Sure you can. Simple proof by contradiction. He’s not trying to prove slavery is moral…he knows slavery is moral. That’s a given. He’s trying to prove blacks are inferior. Here’s another one, stripped of the racial connotation. If ice cream is poisonous, I will die if I eat it. I ate ice cream and didn’t die. Therefore, ice cream isn’t poisonous. Or, in Hume’s case:

If blacks are fully human, enslaving them is wrong. Enslaving them is not wrong. Therefore, blacks are not fully human. Note that the fact that the minor premise is wrong and wouldn’t find many advocates today doesn’t mean that the argument isn’t logically sound.

Please bear in mind, also, that Immanuel Kant was a real pissant, who was very rarely stable. You have to make allowances.

:confused:

In whose twisted mind is that a valid argument?

Modus tollens is an entirely valid form of argument.

Note that the validity of the argument has nothing to do with the correctness of the premises.

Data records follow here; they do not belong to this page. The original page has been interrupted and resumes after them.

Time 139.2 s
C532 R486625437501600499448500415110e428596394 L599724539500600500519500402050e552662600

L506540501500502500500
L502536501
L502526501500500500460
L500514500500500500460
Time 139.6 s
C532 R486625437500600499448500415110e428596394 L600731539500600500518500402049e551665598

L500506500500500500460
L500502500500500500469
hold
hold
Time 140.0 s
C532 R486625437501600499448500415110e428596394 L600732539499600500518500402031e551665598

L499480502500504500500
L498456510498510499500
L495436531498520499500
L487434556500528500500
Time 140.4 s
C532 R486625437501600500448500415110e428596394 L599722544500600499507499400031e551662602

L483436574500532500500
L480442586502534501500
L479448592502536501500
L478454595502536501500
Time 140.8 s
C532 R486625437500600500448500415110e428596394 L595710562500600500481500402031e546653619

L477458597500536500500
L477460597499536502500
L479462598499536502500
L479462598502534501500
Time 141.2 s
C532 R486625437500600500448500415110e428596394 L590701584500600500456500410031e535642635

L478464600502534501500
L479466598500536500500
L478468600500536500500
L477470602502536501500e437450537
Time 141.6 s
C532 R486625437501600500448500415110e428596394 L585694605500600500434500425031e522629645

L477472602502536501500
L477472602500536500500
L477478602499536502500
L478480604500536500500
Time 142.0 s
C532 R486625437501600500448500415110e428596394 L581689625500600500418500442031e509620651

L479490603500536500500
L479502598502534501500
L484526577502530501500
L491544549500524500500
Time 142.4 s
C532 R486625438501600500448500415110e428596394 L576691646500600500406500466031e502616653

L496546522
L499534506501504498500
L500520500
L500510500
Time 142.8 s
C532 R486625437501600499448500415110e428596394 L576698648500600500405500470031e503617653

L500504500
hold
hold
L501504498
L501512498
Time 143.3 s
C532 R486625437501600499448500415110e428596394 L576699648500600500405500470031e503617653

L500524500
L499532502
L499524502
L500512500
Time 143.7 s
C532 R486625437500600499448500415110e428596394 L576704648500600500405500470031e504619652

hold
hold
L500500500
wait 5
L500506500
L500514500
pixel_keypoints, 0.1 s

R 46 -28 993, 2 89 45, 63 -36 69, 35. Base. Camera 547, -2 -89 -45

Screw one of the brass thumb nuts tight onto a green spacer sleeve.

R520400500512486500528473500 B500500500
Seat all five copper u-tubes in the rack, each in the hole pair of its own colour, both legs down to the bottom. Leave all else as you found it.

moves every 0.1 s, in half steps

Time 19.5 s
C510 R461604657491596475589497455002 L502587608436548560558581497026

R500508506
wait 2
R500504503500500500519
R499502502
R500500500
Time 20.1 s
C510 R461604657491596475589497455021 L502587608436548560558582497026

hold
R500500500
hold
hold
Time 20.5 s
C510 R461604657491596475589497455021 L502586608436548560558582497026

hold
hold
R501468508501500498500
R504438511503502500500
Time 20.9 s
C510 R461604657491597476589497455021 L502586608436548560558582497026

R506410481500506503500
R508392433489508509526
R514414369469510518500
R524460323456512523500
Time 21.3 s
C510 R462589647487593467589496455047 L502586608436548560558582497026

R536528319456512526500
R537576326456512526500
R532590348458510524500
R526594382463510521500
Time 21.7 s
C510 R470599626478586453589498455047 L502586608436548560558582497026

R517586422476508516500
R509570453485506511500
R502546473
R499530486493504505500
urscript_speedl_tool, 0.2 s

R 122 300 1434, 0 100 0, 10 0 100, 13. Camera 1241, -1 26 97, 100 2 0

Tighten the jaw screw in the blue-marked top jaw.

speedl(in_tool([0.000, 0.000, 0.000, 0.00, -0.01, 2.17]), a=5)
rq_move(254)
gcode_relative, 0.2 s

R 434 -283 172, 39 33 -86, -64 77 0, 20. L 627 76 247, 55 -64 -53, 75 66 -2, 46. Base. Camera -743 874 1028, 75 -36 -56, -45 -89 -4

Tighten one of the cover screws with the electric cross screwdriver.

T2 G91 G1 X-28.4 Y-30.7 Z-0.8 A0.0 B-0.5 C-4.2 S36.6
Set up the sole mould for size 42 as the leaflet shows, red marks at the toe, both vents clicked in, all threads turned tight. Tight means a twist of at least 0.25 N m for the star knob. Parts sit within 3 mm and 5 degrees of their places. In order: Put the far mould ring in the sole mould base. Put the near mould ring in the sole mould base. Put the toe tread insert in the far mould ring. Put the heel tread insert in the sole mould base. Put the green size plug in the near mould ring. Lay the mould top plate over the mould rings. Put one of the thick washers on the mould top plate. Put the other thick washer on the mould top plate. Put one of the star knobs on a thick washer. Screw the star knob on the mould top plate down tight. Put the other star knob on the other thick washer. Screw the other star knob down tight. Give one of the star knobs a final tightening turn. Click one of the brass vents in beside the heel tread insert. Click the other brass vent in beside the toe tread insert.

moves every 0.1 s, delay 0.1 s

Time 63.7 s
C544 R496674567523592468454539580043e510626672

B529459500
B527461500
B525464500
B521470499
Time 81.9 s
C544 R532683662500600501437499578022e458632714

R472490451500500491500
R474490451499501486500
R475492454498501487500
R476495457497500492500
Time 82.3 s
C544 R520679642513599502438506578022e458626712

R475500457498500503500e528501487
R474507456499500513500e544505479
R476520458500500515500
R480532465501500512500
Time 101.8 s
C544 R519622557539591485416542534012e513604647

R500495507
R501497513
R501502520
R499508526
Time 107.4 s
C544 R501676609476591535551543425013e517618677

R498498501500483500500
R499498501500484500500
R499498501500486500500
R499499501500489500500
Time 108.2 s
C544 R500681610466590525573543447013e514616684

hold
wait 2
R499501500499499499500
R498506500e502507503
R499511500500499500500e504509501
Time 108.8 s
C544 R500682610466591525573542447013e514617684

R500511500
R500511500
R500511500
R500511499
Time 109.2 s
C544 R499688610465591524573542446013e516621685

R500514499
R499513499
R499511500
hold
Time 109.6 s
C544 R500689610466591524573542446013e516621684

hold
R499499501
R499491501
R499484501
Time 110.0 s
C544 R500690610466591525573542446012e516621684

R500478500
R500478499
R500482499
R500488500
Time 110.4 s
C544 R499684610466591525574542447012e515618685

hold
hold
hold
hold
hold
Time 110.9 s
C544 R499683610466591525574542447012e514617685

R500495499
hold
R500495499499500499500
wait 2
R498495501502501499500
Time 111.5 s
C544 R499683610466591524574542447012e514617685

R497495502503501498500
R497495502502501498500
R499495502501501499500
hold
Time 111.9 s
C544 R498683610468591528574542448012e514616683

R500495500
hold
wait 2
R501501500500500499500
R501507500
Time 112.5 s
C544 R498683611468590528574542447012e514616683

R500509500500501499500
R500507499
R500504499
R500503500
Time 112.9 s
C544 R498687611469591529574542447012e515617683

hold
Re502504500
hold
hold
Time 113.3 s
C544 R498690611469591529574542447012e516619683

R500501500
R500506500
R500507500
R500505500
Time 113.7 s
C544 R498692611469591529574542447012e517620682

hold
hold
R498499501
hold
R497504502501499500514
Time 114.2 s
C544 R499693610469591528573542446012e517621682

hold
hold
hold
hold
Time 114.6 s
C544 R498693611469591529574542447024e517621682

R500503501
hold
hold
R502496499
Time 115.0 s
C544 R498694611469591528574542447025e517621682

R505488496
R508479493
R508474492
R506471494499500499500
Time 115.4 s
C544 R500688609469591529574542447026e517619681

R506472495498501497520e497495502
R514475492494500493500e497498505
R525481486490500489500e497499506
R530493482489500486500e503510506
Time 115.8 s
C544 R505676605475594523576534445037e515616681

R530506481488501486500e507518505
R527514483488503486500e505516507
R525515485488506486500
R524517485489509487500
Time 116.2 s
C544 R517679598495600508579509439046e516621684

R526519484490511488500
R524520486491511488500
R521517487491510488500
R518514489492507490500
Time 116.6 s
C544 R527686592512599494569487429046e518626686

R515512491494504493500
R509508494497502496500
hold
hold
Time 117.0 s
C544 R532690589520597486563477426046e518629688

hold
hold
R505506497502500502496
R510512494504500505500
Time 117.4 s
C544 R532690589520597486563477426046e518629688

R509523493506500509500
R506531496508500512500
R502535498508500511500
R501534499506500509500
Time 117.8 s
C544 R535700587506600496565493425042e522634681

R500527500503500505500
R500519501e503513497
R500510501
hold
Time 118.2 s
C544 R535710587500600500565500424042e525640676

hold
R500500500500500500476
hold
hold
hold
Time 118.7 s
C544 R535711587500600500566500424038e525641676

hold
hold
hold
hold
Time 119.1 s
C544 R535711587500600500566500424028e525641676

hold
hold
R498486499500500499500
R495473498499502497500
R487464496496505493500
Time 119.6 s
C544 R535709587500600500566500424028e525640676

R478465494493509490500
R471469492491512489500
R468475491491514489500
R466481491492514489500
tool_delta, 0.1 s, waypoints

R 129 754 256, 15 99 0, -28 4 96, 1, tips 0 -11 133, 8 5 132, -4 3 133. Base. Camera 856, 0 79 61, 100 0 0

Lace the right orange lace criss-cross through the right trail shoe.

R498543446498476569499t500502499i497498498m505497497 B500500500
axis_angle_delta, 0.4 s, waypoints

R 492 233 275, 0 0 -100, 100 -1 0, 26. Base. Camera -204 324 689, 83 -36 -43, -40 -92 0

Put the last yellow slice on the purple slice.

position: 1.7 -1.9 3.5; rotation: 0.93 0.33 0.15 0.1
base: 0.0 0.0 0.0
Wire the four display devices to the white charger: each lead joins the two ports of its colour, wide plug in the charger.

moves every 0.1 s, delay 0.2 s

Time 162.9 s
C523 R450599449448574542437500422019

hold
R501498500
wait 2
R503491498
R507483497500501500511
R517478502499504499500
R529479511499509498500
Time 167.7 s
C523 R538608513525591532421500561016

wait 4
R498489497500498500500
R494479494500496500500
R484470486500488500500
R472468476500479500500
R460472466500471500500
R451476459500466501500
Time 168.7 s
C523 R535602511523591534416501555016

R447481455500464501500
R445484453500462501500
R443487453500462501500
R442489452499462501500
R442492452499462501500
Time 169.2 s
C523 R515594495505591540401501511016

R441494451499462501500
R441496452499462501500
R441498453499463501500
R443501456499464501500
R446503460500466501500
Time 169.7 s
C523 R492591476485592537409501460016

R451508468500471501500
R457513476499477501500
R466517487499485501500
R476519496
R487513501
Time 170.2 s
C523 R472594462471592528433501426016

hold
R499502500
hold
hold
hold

I think Skald is pointing out that the entire premise rests on the bolded assertion:

This reduces the whole exercise to merely a “cuz I said so.” In the end Kant’s moral failings prevent him from being correct; he’s not the first asshole to bend logic to justify his assholeness. Racists/sexists/bigots do this everyday.

Pretty much. And I’m dubious of the utility of inductive logic to reach moral conclusions anyway; it’s too easily manipulated.

In my last post, I wrote inductive logic when I meant deductive logic; sorry for the error.

Here’s the problem with Captain Amazing’s argument (which I realize is only a mock argument) as I see it. The statement Enslaving blacks is not immoral is not a falsifiable fact in any sense (unless God exists and is willing to do interviews); it is a judgment. Using judgments as your minor premise is fatally flawed, it seems to be, because it’s a stealthy way of begging the question. Minor premises ideally should be limited to statements that can be proven or disproven, because otherwise any argument one chooses can be proven valid through deductive logic.

I don’t think so, but I’d love to hear a logician or philosopher weigh in.

I thought the whole point of deductive logic is to show what follows logically from your premises, whether those premises be falsifiable statements of fact, judgments, opinions, assumptions, mathematical axioms, or whatever. The valid argument is meant to show what someone who agrees with your premises is bound to accept as true, but is irrelevant to anyone who doesn’t agree with your premises.

I’d argue, but my logic classes were twenty years ago. Brother Ted discoursed long and passionately on the issue of what sorts of statements were and were not suitable for premises, but he’s dead now and thus not available for a consult.

Let me just say that even if CA’s argument is valid (which I doubt), it sure isn’t sound.